“Does he know you’re here?” I asked.
She shook her head. “No.”
“He’ll be angry at you,” I said.
“Yes. He will.”
“You’re wasting your time, Mother,” I said. “Because it’s too late.”
“Please.” Her voice was so quiet I barely heard it. For the first time in my life, I saw her at her most vulnerable. To the world, both my parents were stoic, commanding, renowned doctors with a long list of accomplishments. I had never seen my mother like this.
“You have to understand, Sloane,” she whispered. “I had no choice. Coming here is a risk for me, a risk I’m willing to take.For you. Because I can’t go on like this anymore. Losing you, my only remaining child… it broke me. I can’t lose you, too.”
“All this time, you were always on his side, Mother. He was more important to you than your children. You would stand there, or you would disappear, and let him do that to us. So I’m sorry if I can’t believe that you don’t want to lose me. Because every time you looked away, you lost us little by little, until there was nothing left.”
Her eyes brimmed with tears, and she didn’t seem to care. She no longer cared if anyone saw her vulnerable, and that baffled me.
“I’ll leave him, Sloane, I swear I will. Just please… take me back. Let me back into your life, let me be there for you and Harper. I’m begging you. I promise this time it will be different. Please, believe me.”
I looked at her, trying to understand this sudden change. She had never been like this.
“You need to stay out of my life. Just seeing you brings back too many bad memories, and I can’t live with that anymore. I’m in a good place now. Please, leave.”
I turned to walk away but stopped when I heard her voice, faint yet clear enough to freeze me in place.
“I took his beating… to replace you.”
I stiffened and turned back to her.
“I couldn’t take Xander’s place. I would have if I could, but he wouldn’t allow it. With you, he could. That’s why he never touched you, because he gave it to me instead.”
I stared at her, refusing to believe it. She saw it in my eyes and stepped closer until only inches separated us.
Then she tugged her shirt loose and lifted the hem, revealing the dark purple bruise across her stomach.
“This hasn’t stopped since he came back from the hospital. Every day, Sloane. Every single day.” Her breath shook as she went on. “And it’s the same every time you talked back to him. Every time you failed to bring home an A. Every time he remembered you refused to be a surgeon like him, or that you insisted on working at a public hospital.
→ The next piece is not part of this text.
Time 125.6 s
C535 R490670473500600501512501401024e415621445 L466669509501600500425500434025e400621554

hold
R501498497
Every time he was angry with you, he took it out on me.”
“Why?” My voice was barely more than a whisper.
“Because I told him I would take it for you. That I would speak to you instead.”
“But you never told me.”
She nodded slowly. “I passed along the words he wanted me to say to you, but I never told you the rest.”
It felt as though the earth tilted beneath me, my breath stuck tight between chest and throat. That bruise still burned in my vision, a mark I never thought I’d see.
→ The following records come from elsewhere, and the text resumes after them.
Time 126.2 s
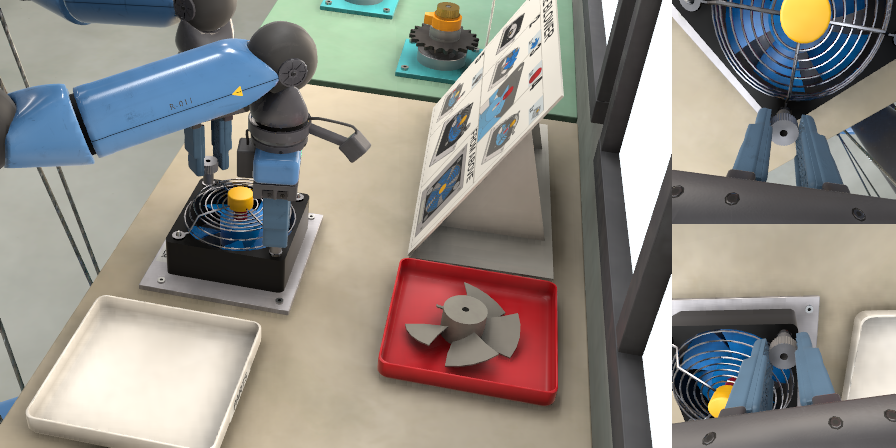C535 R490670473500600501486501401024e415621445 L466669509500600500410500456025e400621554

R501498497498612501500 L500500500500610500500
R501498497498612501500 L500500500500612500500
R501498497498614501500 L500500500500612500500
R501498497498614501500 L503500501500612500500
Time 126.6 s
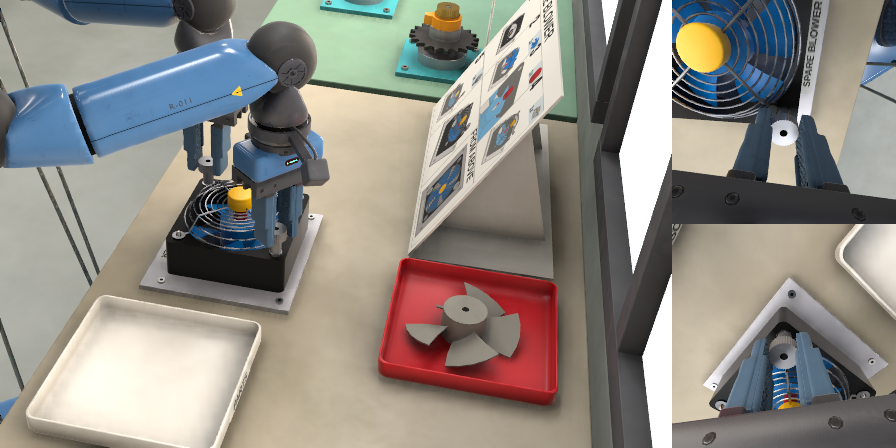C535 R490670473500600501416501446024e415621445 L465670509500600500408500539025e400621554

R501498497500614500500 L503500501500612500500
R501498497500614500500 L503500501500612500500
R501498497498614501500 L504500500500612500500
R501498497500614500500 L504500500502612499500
I shook my head, almost violently, as if I could fling the image away. “No. No, you don’t get to say this now. You don’t get to tell me you were protecting me when you let me believe you didn’t care.” My voice cracked, thick with anger. “Do you know what that did to me? To think my mother looked the other way? To think I was alone in that house? You should have told me. You should have told me, even once.”
“I know I was wrong,” she said, her voice heavy with remorse. “I know, Sloane. But what you said to your father and me in that room… it opened my eyes. I’m proud of you for being strong enough to grow and become better. I want that too. I want to be strong for you. I just hope you’ll give me a chance.”
I shook my head, pressing my eyes shut. “I can’t…” The words broke off before I could steady them. “I can’t deal with this right now. I have patients waiting for me.”
I turned to leave but stopped, my back still to her. “If you really want to be better, do it for yourself first, not for me, not for anyone else. Leave him, Mother. Find the courage. Only then can you truly be there for someone else.”
“You were right to say that to her,” Cameron told me after I explained what had happened with my mother’s visit. We were sitting on the sofa in the living room after dinner. “She needs to find courage for herself first.”
“But I never knew, Cam,” I said quietly. “I never knew she endured it all these years.”